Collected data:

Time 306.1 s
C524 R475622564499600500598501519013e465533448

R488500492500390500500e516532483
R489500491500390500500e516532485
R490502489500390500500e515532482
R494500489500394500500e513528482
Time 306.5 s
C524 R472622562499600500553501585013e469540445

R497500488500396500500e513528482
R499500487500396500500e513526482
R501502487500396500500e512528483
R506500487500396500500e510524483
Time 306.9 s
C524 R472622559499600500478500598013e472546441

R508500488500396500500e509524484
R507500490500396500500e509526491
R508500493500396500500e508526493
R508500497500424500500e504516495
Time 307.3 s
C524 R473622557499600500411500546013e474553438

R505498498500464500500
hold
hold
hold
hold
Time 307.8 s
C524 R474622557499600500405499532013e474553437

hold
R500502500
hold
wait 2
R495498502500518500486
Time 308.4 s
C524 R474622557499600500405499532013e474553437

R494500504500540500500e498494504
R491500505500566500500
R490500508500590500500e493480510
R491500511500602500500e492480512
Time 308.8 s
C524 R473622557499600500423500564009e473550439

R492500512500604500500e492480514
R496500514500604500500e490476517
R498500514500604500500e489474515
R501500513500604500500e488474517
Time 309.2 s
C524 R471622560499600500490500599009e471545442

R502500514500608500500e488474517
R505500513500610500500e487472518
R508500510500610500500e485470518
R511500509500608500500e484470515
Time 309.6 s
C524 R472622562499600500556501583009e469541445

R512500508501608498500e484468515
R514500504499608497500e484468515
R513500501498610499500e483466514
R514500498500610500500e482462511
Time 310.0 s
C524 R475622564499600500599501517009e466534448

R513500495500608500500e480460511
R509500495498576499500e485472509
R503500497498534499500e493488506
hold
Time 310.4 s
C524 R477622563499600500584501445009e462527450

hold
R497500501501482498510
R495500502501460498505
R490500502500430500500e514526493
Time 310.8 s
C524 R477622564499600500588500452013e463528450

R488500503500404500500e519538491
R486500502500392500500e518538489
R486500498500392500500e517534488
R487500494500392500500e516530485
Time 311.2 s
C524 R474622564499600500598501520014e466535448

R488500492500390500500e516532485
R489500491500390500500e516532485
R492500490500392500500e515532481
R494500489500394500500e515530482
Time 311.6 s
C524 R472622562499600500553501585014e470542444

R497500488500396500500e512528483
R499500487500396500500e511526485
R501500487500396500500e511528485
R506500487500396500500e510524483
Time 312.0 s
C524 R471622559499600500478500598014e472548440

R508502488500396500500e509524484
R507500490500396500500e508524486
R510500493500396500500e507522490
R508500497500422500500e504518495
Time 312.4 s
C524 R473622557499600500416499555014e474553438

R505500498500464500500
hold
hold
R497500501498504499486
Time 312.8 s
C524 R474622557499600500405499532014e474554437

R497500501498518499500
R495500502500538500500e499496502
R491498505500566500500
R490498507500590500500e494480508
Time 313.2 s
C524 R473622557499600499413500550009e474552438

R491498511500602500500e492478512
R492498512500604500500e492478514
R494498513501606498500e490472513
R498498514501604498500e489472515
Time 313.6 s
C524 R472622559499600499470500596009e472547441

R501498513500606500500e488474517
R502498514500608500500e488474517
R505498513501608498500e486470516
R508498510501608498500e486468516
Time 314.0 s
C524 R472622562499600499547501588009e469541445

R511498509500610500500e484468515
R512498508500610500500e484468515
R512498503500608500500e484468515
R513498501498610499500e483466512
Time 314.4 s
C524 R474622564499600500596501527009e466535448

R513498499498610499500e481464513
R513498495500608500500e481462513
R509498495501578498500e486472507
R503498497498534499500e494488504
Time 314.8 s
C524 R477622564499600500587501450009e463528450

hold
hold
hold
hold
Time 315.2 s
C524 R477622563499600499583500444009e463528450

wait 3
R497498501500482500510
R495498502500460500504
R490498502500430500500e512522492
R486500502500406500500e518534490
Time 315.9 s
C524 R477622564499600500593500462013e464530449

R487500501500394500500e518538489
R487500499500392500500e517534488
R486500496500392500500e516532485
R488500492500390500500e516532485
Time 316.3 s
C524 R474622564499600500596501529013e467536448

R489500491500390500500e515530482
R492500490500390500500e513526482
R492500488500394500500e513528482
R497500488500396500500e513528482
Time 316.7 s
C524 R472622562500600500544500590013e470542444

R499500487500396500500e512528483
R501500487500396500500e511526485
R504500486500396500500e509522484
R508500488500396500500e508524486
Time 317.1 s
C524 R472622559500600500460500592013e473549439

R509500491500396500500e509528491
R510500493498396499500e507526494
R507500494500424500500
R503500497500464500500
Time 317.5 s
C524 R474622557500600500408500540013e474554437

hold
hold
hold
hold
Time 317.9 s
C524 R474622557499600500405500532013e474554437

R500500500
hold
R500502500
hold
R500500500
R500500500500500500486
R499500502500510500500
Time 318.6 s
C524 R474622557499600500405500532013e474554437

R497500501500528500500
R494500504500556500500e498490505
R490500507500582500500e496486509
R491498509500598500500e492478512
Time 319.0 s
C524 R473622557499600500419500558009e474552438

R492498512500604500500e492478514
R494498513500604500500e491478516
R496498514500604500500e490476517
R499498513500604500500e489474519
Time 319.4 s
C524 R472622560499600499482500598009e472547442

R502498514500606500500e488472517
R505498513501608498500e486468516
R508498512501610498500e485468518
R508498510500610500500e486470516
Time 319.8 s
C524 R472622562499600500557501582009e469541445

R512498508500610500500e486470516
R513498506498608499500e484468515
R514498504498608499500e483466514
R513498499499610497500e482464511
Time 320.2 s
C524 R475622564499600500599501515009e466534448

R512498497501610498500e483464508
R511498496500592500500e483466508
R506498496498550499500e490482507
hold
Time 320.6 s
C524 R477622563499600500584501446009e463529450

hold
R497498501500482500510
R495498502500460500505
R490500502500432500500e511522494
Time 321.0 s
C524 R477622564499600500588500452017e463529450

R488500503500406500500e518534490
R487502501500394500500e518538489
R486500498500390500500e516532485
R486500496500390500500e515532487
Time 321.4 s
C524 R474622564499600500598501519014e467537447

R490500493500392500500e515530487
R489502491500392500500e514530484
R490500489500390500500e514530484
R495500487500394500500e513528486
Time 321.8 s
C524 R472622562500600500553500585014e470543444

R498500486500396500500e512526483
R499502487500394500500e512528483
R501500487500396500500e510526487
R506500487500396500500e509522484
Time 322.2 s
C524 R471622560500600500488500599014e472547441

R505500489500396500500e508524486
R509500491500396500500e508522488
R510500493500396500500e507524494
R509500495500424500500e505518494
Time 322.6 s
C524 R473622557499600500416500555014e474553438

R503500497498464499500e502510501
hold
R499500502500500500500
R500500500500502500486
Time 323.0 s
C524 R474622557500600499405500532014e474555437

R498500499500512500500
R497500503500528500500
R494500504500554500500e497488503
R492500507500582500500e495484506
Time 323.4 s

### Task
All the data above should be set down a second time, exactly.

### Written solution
Time 306.1 s
C524 R475622564499600500598501519013e465533448

R488500492500390500500e516532483
R489500491500390500500e516532485
R490502489500390500500e515532482
R494500489500394500500e513528482
Time 306.5 s
C524 R472622562499600500553501585013e469540445

R497500488500396500500e513528482
R499500487500396500500e513526482
R501502487500396500500e512528483
R506500487500396500500e510524483
Time 306.9 s
C524 R472622559499600500478500598013e472546441

R508500488500396500500e509524484
R507500490500396500500e509526491
R508500493500396500500e508526493
R508500497500424500500e504516495
Time 307.3 s
C524 R473622557499600500411500546013e474553438

R505498498500464500500
hold
hold
hold
hold
Time 307.8 s
C524 R474622557499600500405499532013e474553437

hold
R500502500
hold
wait 2
R495498502500518500486
Time 308.4 s
C524 R474622557499600500405499532013e474553437

R494500504500540500500e498494504
R491500505500566500500
R490500508500590500500e493480510
R491500511500602500500e492480512
Time 308.8 s
C524 R473622557499600500423500564009e473550439

R492500512500604500500e492480514
R496500514500604500500e490476517
R498500514500604500500e489474515
R501500513500604500500e488474517
Time 309.2 s
C524 R471622560499600500490500599009e471545442

R502500514500608500500e488474517
R505500513500610500500e487472518
R508500510500610500500e485470518
R511500509500608500500e484470515
Time 309.6 s
C524 R472622562499600500556501583009e469541445

R512500508501608498500e484468515
R514500504499608497500e484468515
R513500501498610499500e483466514
R514500498500610500500e482462511
Time 310.0 s
C524 R475622564499600500599501517009e466534448

R513500495500608500500e480460511
R509500495498576499500e485472509
R503500497498534499500e493488506
hold
Time 310.4 s
C524 R477622563499600500584501445009e462527450

hold
R497500501501482498510
R495500502501460498505
R490500502500430500500e514526493
Time 310.8 s
C524 R477622564499600500588500452013e463528450

R488500503500404500500e519538491
R486500502500392500500e518538489
R486500498500392500500e517534488
R487500494500392500500e516530485
Time 311.2 s
C524 R474622564499600500598501520014e466535448

R488500492500390500500e516532485
R489500491500390500500e516532485
R492500490500392500500e515532481
R494500489500394500500e515530482
Time 311.6 s
C524 R472622562499600500553501585014e470542444

R497500488500396500500e512528483
R499500487500396500500e511526485
R501500487500396500500e511528485
R506500487500396500500e510524483
Time 312.0 s
C524 R471622559499600500478500598014e472548440

R508502488500396500500e509524484
R507500490500396500500e508524486
R510500493500396500500e507522490
R508500497500422500500e504518495
Time 312.4 s
C524 R473622557499600500416499555014e474553438

R505500498500464500500
hold
hold
R497500501498504499486
Time 312.8 s
C524 R474622557499600500405499532014e474554437

R497500501498518499500
R495500502500538500500e499496502
R491498505500566500500
R490498507500590500500e494480508
Time 313.2 s
C524 R473622557499600499413500550009e474552438

R491498511500602500500e492478512
R492498512500604500500e492478514
R494498513501606498500e490472513
R498498514501604498500e489472515
Time 313.6 s
C524 R472622559499600499470500596009e472547441

R501498513500606500500e488474517
R502498514500608500500e488474517
R505498513501608498500e486470516
R508498510501608498500e486468516
Time 314.0 s
C524 R472622562499600499547501588009e469541445

R511498509500610500500e484468515
R512498508500610500500e484468515
R512498503500608500500e484468515
R513498501498610499500e483466512
Time 314.4 s
C524 R474622564499600500596501527009e466535448

R513498499498610499500e481464513
R513498495500608500500e481462513
R509498495501578498500e486472507
R503498497498534499500e494488504
Time 314.8 s
C524 R477622564499600500587501450009e463528450

hold
hold
hold
hold
Time 315.2 s
C524 R477622563499600499583500444009e463528450

wait 3
R497498501500482500510
R495498502500460500504
R490498502500430500500e512522492
R486500502500406500500e518534490
Time 315.9 s
C524 R477622564499600500593500462013e464530449

R487500501500394500500e518538489
R487500499500392500500e517534488
R486500496500392500500e516532485
R488500492500390500500e516532485
Time 316.3 s
C524 R474622564499600500596501529013e467536448

R489500491500390500500e515530482
R492500490500390500500e513526482
R492500488500394500500e513528482
R497500488500396500500e513528482
Time 316.7 s
C524 R472622562500600500544500590013e470542444

R499500487500396500500e512528483
R501500487500396500500e511526485
R504500486500396500500e509522484
R508500488500396500500e508524486
Time 317.1 s
C524 R472622559500600500460500592013e473549439

R509500491500396500500e509528491
R510500493498396499500e507526494
R507500494500424500500
R503500497500464500500
Time 317.5 s
C524 R474622557500600500408500540013e474554437

hold
hold
hold
hold
Time 317.9 s
C524 R474622557499600500405500532013e474554437

R500500500
hold
R500502500
hold
R500500500
R500500500500500500486
R499500502500510500500
Time 318.6 s
C524 R474622557499600500405500532013e474554437

R497500501500528500500
R494500504500556500500e498490505
R490500507500582500500e496486509
R491498509500598500500e492478512
Time 319.0 s
C524 R473622557499600500419500558009e474552438

R492498512500604500500e492478514
R494498513500604500500e491478516
R496498514500604500500e490476517
R499498513500604500500e489474519
Time 319.4 s
C524 R472622560499600499482500598009e472547442

R502498514500606500500e488472517
R505498513501608498500e486468516
R508498512501610498500e485468518
R508498510500610500500e486470516
Time 319.8 s
C524 R472622562499600500557501582009e469541445

R512498508500610500500e486470516
R513498506498608499500e484468515
R514498504498608499500e483466514
R513498499499610497500e482464511
Time 320.2 s
C524 R475622564499600500599501515009e466534448

R512498497501610498500e483464508
R511498496500592500500e483466508
R506498496498550499500e490482507
hold
Time 320.6 s
C524 R477622563499600500584501446009e463529450

hold
R497498501500482500510
R495498502500460500505
R490500502500432500500e511522494
Time 321.0 s
C524 R477622564499600500588500452017e463529450

R488500503500406500500e518534490
R487502501500394500500e518538489
R486500498500390500500e516532485
R486500496500390500500e515532487
Time 321.4 s
C524 R474622564499600500598501519014e467537447

R490500493500392500500e515530487
R489502491500392500500e514530484
R490500489500390500500e514530484
R495500487500394500500e513528486
Time 321.8 s
C524 R472622562500600500553500585014e470543444

R498500486500396500500e512526483
R499502487500394500500e512528483
R501500487500396500500e510526487
R506500487500396500500e509522484
Time 322.2 s
C524 R471622560500600500488500599014e472547441

R505500489500396500500e508524486
R509500491500396500500e508522488
R510500493500396500500e507524494
R509500495500424500500e505518494
Time 322.6 s
C524 R473622557499600500416500555014e474553438

R503500497498464499500e502510501
hold
R499500502500500500500
R500500500500502500486
Time 323.0 s
C524 R474622557500600499405500532014e474555437

R498500499500512500500
R497500503500528500500
R494500504500554500500e497488503
R492500507500582500500e495484506
Time 323.4 s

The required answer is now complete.